I used Argyll CMS to read the ColorChecker patches from each linear RGB TIFF image:
scanin -v -p -a -G1 -dipn input.tif ColorChecker.cht ColorChecker.cie
-p compensate for perspective distortion.
-a chart orientation normal (not upside down).
-dipn generate diagnostic image.
-G1 Gamma encoding of image (linear).
input.tif is the input image and input.ti3 is the name of the output text file.
ColorChecker.cht is a chart recognition file.
ColorChecker.cie contains the the chart reference data (which is copied to the .ti3 output file).
I copied the scanin output to a spreadsheet. I compared white patch average RGB values with- and without filters (they should all be the same if lighting and exposure were the same).
Next, I used Argyll CMS to compute colour differences relative to the ColorChecker reference data. For this, I had to match the exposure of images 1 and 3 to minimise lightness differences increasing the colour differences. I used image 3 because it has a better signal to noise ratio than the underexposed image 2.
I had previously made my own camera profile for the Canon EOS 350D and matched white patch average RGB values to that profiling image. Alternatively, one could simply profile image 1 as the reference. After applying linear exposure White Point Corrections in Raw Therapee, I ran scanin again and then profcheck to evaluate colour differences:
profcheck -v2 -k image.ti3 profile.icc
-v verbosiy level 2.
-k report CIE Delta-E 2000 colour differences.
input.ti3 is the output from scanin.
profile.icc is the camera profile.
Argyll CMS profcheck takes the patch RGB values from the .ti3 file, applies the camera profile and computes colour differences with the chart reference data in the .ti3 file.
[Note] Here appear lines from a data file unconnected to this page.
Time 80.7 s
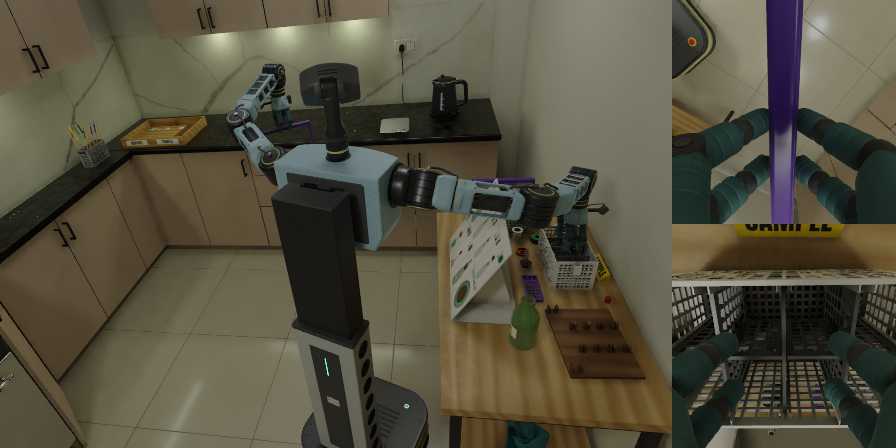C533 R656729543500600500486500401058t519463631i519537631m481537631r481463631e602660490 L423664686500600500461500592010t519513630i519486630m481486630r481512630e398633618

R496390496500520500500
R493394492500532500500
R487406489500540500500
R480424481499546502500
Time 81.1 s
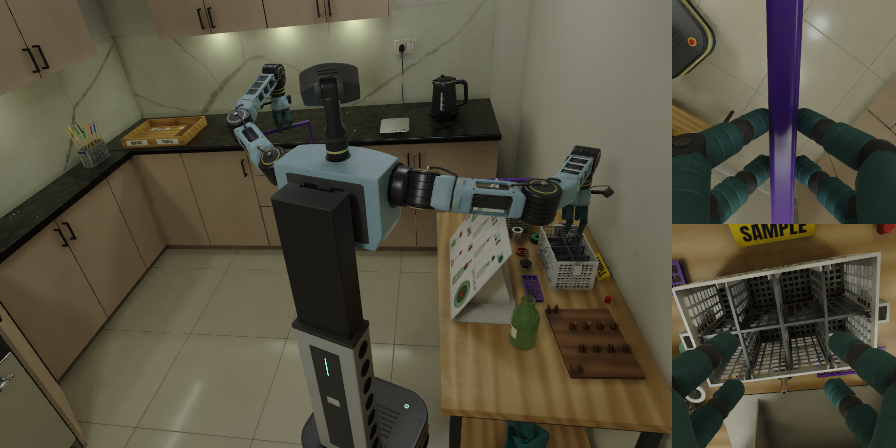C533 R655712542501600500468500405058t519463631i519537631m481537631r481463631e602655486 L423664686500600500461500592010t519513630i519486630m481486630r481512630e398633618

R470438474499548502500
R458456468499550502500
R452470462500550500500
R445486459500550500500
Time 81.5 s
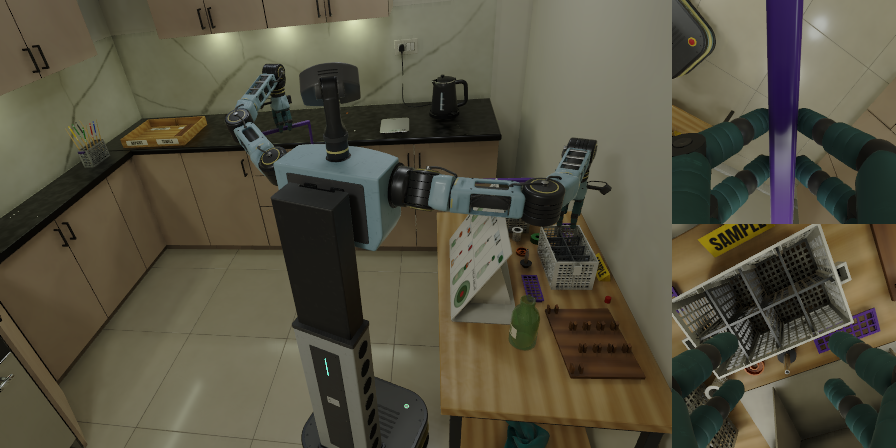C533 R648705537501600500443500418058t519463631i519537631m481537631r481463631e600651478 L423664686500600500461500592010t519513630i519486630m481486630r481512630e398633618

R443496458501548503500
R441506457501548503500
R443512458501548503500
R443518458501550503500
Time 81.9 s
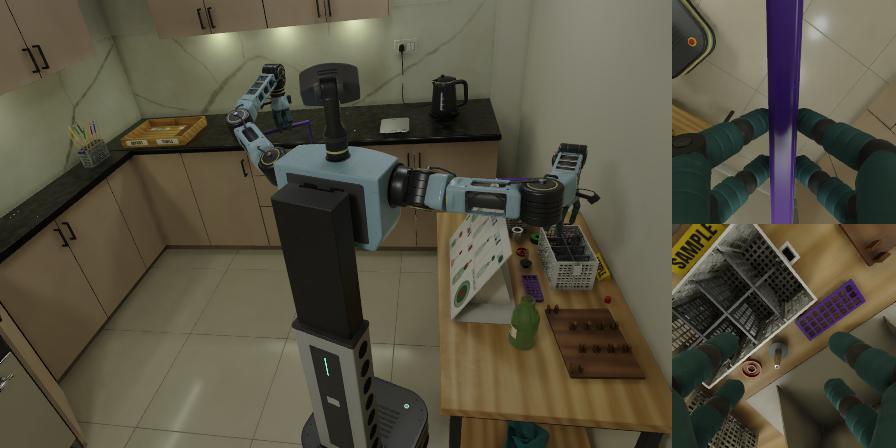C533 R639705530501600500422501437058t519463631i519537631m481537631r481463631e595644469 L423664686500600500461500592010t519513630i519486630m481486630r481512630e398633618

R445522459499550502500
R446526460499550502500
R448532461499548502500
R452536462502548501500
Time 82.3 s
I repeat: to minimise lightness errors, the exposure of the image must match the exposure of camera profiling image.
I copied the profcheck output to a spreadsheet. I compared average DE2000 differences with- and without- filters.
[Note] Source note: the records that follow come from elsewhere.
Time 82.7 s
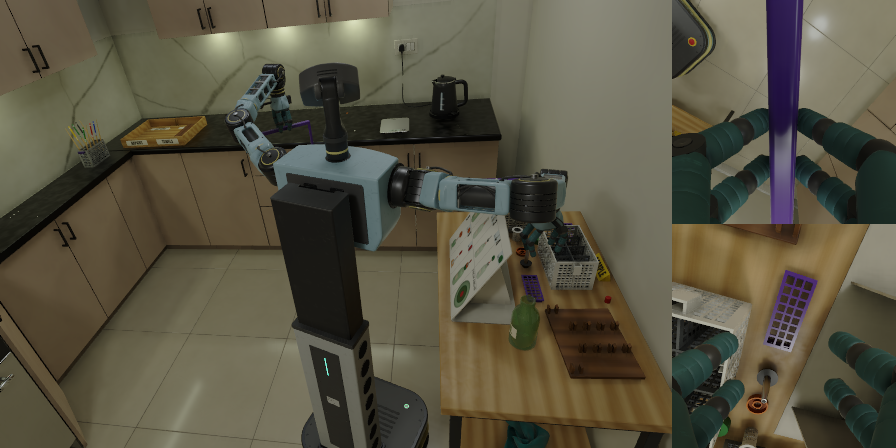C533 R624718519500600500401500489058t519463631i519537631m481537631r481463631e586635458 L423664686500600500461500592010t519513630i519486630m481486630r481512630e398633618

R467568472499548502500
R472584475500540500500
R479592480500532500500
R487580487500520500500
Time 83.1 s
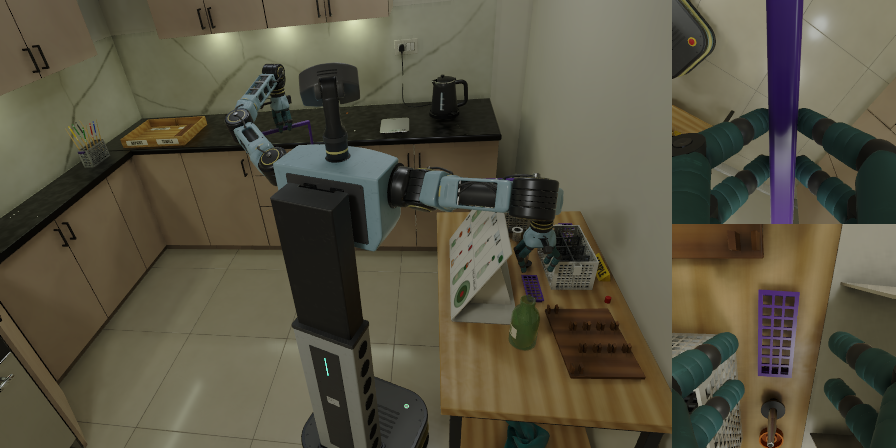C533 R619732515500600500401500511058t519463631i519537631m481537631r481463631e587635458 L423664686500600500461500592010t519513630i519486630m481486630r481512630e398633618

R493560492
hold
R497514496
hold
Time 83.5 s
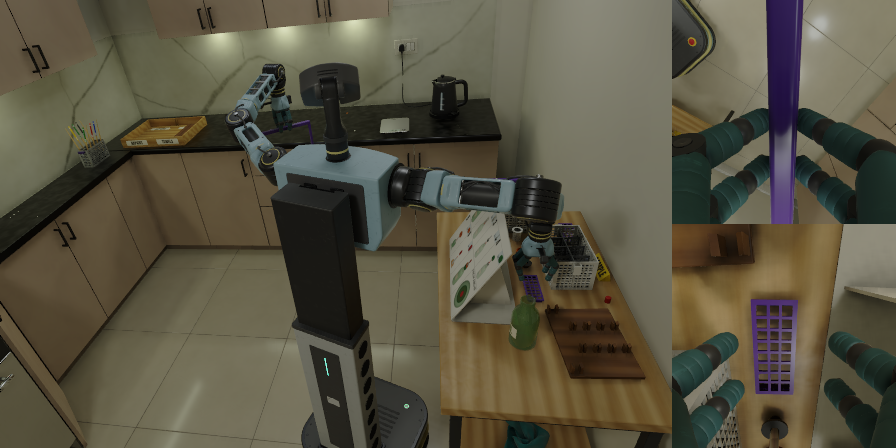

After 3-stops exposure compensation, the Zomei ND8 filter was still underexposed −0.49 stop relative to the images without any filters. The ND4 filter was better (−0.17 stop) and the ND2 was good (+0.02 stop). The ND8 filter was effectively a ND11 filter (2^(3+0.49) = 2^3.49 = 11.2), i.e. the effect is stronger than 8×.
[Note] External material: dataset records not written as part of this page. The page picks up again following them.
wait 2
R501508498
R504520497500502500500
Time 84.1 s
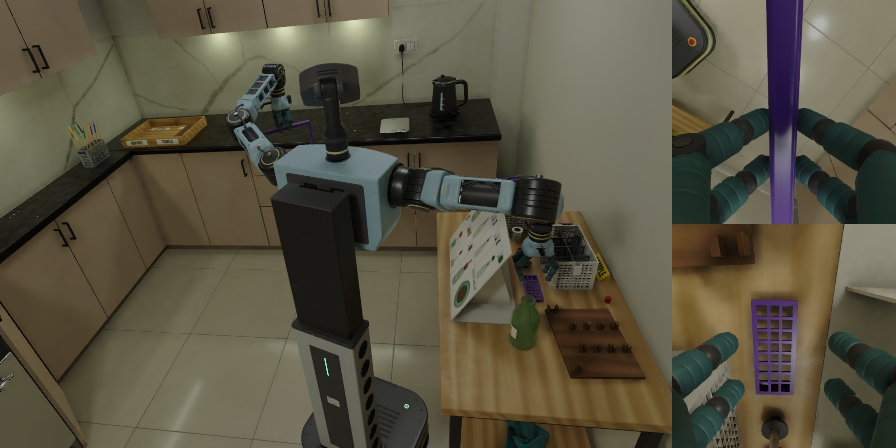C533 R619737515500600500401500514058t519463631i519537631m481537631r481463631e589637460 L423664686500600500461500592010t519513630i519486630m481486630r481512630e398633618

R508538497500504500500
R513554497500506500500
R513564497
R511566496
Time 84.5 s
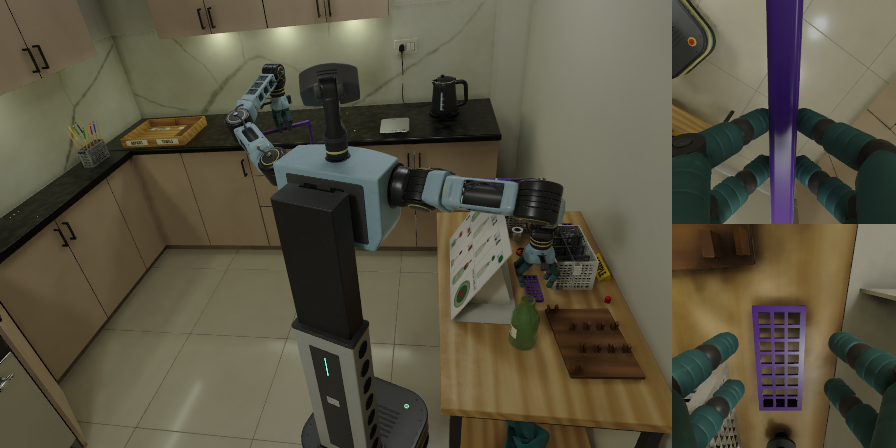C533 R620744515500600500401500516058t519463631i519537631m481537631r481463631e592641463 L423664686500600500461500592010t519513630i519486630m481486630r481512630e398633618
For comparison, exposure errors for two Kenko ND8 filters were much smaller at −0.14 and −0.12 stops.
The 3.3 average colour error for the Zomei ND8 filter exceeded a just noticeable difference (DE > 2) and the maximum was 6.4. Colour accuracy was satisfactory for the Zomei ND4 filter (average DE = 2.0) and good for the ND2 filter (average DE = 1.6).
For comparison, average colour errors for two Kenko ND8 filters were much smaller at 1.5 and 1.4 stops.
The following two charts highlight the colour differences when using the Zomei ND8 filter.
We can use a ColorChecker chart, Raw Therapee and Argyll CMS to evalute ND filters.
The Zomei ND filters were increasingly inaccurate for higher densities. Results for the Zomei ND8 filter were unsatisfactory. This doesn’t mean that filter is useless, however it is not the 8× (3 stop) and neutral density (DE < 2) filter that we want. Results for Kenko filters showed that accurate ND8 filters are achievable.
Disregarding the ND8, I purchased two Zomei ND filters for AUD22 (AUD11 each). The Kenko filter was AUD19 (for 58 mm diameter). I think it is worth paying more for better quality glass ND filters.